Türkiye Barolar Birliği Başkanı Prof. Dr. Metin Feyzioğlu, Türkiye’de birlik ve beraberliğin hamasetle değil hakla, hukukla, insan hakları ve demokrasiyle olacağını söyledi. Feyzioğlu, “Toplumsal barış, çözüm süreci adına ne derseniz deyin insan haklarına, hukukun üstünlüğüne, demokrasiye inanmayan bir zihniyet tarafında hayata geçirilemez.” dedi.

Diyarbakır Baro Başkanlığı, Doğu ve Güneydoğu’da meslekte 40’ıncı, 50’inci ve 60’ıncı yılını dolduran avukatları plaket verdi. Diyarbakır Büyükşehir Belediyesi Konferans Salonunda yapılan toplantıya Diyarbakır Baro Başkanı Tahir Elçi, Türkiye Barolar Birliği Başkanı Metin Feyzioğlu, Diyarbakır Büyükşehir Belediyesi Eş Başkanı Fırat Anlı ile çok sayıda avukat katıldı.

Toplantıda konuşan Türkiye Barolar Birliği Başkanı Feyzioğlu, birlik ve beraberliğin hamasetle değil hakla, hukukla, insan hakları ve demokrasiyle olacağını söyledi. “77 milyonun ortak geçmişi ile geleceği birlikte pırıl pırıl inşa etme ülküsüyle bir araya getirilmesi sadece adalet temelinde mümkün olabilir.” diyen Feyzioğlu, farklılıklarını zenginlik olduğunu kaydetti.
Bölgede barış isteniyorsa önce yurdumuzda barışı sağlamamız gerektiğini anlatan Feyzioğlu, “Bütün komşularımla ve komşularımızın tamamında akrabalarımız soydaşlarımız ve kardeşlerimiz yaşamaktadır. Bütün komşularımızla siyasi sınır tanımaksızın bir Avrupa Birliği gibi birlik olacağız, bunu başaracak olanda hukukun üstünlüğüdür. Türkiye bunu başaracak güçtedir. Türkiye’de bunu başaracak insan gücü vardır. Türkiye’de bunu başaracak iradesi vardır, birikimi vardır.” diye konuştu.

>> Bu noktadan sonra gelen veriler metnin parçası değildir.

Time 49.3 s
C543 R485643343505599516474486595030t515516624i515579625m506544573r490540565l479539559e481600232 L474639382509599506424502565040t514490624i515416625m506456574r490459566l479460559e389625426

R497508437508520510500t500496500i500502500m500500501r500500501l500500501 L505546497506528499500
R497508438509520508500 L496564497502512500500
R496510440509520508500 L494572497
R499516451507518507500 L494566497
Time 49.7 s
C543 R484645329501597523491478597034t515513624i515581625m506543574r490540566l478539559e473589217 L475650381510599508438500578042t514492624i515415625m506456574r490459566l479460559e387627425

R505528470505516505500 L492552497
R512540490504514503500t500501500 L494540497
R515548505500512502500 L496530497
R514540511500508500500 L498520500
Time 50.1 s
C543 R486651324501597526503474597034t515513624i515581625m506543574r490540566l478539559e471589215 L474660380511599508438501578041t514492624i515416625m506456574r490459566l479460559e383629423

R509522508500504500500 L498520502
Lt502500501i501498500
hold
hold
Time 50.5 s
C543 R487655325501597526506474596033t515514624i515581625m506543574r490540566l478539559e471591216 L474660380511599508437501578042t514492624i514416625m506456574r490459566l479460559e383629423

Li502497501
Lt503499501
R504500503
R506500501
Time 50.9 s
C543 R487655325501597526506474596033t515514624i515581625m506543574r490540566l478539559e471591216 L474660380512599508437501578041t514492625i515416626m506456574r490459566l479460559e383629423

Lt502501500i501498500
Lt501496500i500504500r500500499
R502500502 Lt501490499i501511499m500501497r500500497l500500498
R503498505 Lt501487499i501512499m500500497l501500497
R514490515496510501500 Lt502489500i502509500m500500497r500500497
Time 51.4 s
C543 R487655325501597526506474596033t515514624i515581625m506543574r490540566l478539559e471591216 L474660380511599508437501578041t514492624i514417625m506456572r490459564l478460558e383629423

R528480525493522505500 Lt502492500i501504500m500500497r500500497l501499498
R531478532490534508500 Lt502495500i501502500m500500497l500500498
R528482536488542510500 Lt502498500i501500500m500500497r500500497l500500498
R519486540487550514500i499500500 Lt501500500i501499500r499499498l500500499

“ADALETE GÜVENİNİ YETİRMİŞ TOPLUM TEMELSİZ KALMIŞ DEMEKTİR”

Adalete güvenini yitirmiş bir toplumun temelsiz kalmış demek olduğunu anlatan Feyzioğlu, ülkenin hiçbir kurumunun, adalet mekanizmasının güvenirliğini yitirdikten sonra ayakta kalmasının, liyakat sisteminin layık olduğu yere gelmezse sistemin çökeceğini belirterek şunları söyledi: "Kamu ihalesinde şahsi haklara kadar hiçbir noktada güven kalmaz ve birlik ve beraberlikten her geçen gün dem vuranlar adalet mekanizmasını çökerterek 77 milyonun küçük küçük parçalara ayırdıklarını aslında bilirler de bilmezden gelirler. Bizim talebimiz eşit vatandaşlık paydasında buluşmaktır. Eşit vatandaşlık paydasında buluşabilmek için Türkiye Cumhuriyeti vatandaşı olan herkesin ırkına, mezhebine, diline, dinine, cinsiyetine cinsel kimliğini derisinin rengine ya da oy verdiği ya da desteklediği siyasi partiye bakmaksızın kanun önünde eşit olma ve o kanunun da kendisine eşit bir şekilde uygulamasının talep etme hakkı vardır. Bunu sağladığımızda zaten birliğimiz ve beraberliğimiz sağlanacaktır.”

Diyarbakır Baro Başkanı Tahir Elçi’nin konuşmasının ardından meslekte 40., 50. ve 60’ıncı yaşına tamamlayanlara plaket verildi.